ROME (Reuters) - Italian Prime Minister Matteo Renzi, speaking on Monday to a half-empty parliament that had been abandoned by the opposition, defended his flagship constitutional reform, due to be voted on this week.
After more than two years in parliament, voting will begin in the lower house on Tuesday on the measure aimed at streamlining the legislative process.
Renzi has an ample majority to pass the bill, but he has said he will resign if the law is not definitively approved by Italians in a popular referendum to be held in the autumn.
Protesting against the bill with megaphones outside the lower house, the opposition 5-Star Movement said the legislation would eliminate Italy's system of checks and balances.
The bill will effectively abolish the upper house Senate by cutting the number of senators by two-thirds, stripping it of its ability to bring down a government and sharply limiting its scope to block legislation. It will also return to Rome some powers now held by the regional governments.
"We're coming close to a model of democracy that can make decisions.
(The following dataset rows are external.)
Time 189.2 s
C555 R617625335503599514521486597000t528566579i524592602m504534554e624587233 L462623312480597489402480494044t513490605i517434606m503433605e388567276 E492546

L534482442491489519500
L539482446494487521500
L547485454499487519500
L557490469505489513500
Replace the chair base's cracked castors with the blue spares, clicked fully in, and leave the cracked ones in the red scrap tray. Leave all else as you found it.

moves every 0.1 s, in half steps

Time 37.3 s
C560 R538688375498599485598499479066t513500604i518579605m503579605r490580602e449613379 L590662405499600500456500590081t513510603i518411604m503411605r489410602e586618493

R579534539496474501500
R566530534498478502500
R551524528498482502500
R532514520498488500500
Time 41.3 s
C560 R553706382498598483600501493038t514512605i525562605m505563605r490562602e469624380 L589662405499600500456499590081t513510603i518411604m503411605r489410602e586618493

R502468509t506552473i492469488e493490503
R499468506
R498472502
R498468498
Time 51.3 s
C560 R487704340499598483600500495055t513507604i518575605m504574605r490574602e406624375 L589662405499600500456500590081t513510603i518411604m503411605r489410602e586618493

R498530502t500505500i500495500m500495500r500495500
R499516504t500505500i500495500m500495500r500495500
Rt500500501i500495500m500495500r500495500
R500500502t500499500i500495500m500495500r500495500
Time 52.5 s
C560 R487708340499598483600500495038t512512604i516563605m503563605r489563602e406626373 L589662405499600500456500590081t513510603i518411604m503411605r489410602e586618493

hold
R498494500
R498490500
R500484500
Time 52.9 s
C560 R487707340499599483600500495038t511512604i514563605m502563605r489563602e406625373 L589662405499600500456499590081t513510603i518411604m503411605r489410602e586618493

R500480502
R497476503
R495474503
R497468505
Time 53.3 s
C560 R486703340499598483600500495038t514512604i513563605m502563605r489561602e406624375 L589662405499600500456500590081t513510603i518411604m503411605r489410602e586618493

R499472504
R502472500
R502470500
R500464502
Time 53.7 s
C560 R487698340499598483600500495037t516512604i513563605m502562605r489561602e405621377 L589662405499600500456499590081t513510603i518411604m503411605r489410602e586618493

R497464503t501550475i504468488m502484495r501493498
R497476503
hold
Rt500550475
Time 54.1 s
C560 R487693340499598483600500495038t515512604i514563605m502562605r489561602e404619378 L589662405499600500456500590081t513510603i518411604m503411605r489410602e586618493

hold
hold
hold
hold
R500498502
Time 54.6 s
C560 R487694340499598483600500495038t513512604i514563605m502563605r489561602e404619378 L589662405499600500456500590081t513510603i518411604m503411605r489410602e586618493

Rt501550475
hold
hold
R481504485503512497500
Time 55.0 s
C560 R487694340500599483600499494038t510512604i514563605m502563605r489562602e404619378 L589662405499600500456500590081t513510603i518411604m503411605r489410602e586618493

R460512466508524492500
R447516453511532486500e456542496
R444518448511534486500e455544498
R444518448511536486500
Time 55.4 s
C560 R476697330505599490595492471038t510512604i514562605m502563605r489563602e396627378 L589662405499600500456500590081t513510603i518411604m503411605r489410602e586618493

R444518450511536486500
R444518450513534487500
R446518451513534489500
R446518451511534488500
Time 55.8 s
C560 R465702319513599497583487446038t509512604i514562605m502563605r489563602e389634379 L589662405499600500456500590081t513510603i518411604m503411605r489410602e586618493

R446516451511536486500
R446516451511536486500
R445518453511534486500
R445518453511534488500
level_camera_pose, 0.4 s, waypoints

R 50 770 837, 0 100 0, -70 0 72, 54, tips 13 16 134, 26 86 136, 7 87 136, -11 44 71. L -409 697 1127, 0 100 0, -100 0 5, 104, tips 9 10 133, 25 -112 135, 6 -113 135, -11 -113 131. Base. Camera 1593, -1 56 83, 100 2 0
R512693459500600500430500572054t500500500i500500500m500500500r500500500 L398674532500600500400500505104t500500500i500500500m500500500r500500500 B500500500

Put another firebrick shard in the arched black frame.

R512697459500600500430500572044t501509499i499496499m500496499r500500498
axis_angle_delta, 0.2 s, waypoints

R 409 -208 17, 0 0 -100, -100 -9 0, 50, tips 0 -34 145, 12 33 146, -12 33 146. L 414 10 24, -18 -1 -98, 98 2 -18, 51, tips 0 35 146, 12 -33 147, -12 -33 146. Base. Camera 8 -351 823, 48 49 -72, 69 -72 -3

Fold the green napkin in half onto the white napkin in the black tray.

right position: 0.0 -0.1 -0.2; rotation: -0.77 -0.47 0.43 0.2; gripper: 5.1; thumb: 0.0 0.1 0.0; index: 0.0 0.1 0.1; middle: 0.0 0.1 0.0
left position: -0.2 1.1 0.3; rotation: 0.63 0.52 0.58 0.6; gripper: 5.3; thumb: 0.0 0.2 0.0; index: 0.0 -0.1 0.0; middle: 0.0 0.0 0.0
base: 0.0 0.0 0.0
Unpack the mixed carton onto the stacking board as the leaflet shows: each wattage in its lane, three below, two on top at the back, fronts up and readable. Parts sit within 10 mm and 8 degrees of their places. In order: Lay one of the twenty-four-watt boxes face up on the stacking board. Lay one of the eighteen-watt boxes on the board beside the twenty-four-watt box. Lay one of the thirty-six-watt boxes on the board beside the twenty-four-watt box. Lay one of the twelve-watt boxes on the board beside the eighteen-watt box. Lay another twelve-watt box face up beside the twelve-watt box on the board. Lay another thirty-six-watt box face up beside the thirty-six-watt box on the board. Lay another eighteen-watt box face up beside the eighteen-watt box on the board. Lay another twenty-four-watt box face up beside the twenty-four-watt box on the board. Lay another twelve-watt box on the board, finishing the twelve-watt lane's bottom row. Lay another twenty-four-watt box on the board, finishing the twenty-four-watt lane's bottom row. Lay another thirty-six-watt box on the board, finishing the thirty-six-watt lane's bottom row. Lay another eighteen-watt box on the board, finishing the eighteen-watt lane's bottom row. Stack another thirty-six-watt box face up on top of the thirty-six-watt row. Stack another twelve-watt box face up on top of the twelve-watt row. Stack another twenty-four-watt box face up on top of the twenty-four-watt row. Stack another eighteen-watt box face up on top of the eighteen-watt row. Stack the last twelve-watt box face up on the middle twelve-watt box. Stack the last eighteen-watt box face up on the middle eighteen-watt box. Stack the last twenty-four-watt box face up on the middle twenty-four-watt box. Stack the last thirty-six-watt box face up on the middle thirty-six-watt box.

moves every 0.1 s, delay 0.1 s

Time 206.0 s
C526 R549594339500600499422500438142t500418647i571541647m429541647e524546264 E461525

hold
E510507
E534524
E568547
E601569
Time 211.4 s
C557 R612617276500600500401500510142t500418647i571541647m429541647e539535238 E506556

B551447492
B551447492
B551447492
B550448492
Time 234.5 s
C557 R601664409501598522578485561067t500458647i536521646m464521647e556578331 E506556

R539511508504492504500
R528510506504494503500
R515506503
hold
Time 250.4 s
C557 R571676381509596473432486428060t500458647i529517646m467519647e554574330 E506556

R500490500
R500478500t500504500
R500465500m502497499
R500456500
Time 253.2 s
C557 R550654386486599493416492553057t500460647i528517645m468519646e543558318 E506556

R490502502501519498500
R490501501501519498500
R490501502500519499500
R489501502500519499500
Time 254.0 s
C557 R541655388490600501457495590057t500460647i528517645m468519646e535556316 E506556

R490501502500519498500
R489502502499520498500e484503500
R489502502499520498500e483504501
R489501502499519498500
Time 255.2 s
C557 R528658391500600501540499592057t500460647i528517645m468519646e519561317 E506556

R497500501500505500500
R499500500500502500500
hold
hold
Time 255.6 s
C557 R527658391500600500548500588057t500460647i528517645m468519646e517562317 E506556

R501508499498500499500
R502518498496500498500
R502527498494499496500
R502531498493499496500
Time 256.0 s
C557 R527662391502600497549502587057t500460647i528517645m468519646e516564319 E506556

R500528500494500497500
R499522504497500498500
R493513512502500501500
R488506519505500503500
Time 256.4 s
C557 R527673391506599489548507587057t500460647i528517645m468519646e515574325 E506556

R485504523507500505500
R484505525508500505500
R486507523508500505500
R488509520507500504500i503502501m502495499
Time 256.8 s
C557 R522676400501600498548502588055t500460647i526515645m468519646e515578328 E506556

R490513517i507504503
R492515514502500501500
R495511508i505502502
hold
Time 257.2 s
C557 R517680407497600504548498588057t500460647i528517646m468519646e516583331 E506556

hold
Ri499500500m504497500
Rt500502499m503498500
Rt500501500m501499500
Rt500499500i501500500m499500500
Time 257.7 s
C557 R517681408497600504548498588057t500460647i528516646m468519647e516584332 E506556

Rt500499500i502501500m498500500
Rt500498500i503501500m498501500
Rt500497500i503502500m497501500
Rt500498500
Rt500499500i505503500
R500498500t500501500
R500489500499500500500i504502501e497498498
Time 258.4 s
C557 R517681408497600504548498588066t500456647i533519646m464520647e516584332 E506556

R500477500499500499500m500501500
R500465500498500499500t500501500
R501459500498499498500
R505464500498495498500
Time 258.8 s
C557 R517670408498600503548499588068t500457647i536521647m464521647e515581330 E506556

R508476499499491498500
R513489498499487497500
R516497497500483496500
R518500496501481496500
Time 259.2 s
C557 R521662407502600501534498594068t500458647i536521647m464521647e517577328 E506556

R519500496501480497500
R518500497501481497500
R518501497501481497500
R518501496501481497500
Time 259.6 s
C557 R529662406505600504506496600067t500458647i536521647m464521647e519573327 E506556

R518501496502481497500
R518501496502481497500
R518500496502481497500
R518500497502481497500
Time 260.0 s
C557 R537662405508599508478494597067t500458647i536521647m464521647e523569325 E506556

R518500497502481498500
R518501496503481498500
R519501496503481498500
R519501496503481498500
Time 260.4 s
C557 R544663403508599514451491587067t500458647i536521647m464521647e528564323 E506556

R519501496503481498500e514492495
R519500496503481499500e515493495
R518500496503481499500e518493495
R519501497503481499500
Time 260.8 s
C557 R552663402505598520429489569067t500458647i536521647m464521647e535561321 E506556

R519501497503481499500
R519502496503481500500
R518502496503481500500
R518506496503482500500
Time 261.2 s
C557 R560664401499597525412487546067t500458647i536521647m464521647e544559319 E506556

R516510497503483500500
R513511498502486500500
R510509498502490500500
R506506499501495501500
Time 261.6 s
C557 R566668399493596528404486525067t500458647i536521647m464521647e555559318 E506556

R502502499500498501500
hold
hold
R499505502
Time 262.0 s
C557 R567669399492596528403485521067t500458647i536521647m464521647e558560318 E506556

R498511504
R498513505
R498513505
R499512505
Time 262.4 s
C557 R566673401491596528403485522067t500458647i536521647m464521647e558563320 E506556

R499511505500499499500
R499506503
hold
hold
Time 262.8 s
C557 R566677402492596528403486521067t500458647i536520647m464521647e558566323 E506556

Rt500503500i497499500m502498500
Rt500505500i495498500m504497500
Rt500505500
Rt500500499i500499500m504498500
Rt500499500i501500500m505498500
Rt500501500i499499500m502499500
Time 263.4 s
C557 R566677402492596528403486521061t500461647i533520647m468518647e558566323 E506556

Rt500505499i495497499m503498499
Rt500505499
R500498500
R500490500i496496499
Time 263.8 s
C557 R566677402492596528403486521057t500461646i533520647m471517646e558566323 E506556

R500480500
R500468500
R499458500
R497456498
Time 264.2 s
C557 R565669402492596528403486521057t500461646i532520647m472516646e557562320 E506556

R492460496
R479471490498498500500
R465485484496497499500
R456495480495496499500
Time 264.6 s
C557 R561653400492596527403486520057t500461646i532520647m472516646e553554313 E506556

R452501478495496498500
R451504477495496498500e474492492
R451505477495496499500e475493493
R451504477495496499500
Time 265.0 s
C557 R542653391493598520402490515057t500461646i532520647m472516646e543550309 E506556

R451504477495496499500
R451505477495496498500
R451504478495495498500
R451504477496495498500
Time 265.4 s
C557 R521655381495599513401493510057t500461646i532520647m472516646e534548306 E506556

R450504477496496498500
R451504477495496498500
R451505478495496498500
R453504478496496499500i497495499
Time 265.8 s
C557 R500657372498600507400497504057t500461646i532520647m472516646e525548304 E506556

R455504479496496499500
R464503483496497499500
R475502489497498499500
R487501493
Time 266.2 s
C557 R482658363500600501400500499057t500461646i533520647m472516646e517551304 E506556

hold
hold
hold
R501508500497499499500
A democracy that does not decide is the precursor to dictatorship," Renzi said.
"Democracy isn't about fleeing the assembly when I realize I don't have the numbers," he said.
To guard against handing too much power to any one group after Benito Mussolini's Fascist rule, Italy's 1948 constitution created two parliamentary assemblies with equal powers, making lawmaking cumbersome and slow.
"We'll leave the government alone to stomp all over parliamentary democracy," said Renato Brunetta, president of Silvio Berlusconi's Forza Italia lawmakers in the lower house, after announcing his group would abandon the assembly.
While protesting against the bill, the 5-Star Movement also called on Renzi to quit over an influence-peddling scandal that led to the resignation of the industry minister last month.
Following the scandal, Renzi's Democratic Party (PD) recorded its lowest rating since last summer in a poll published in la Repubblica newspaper on Sunday.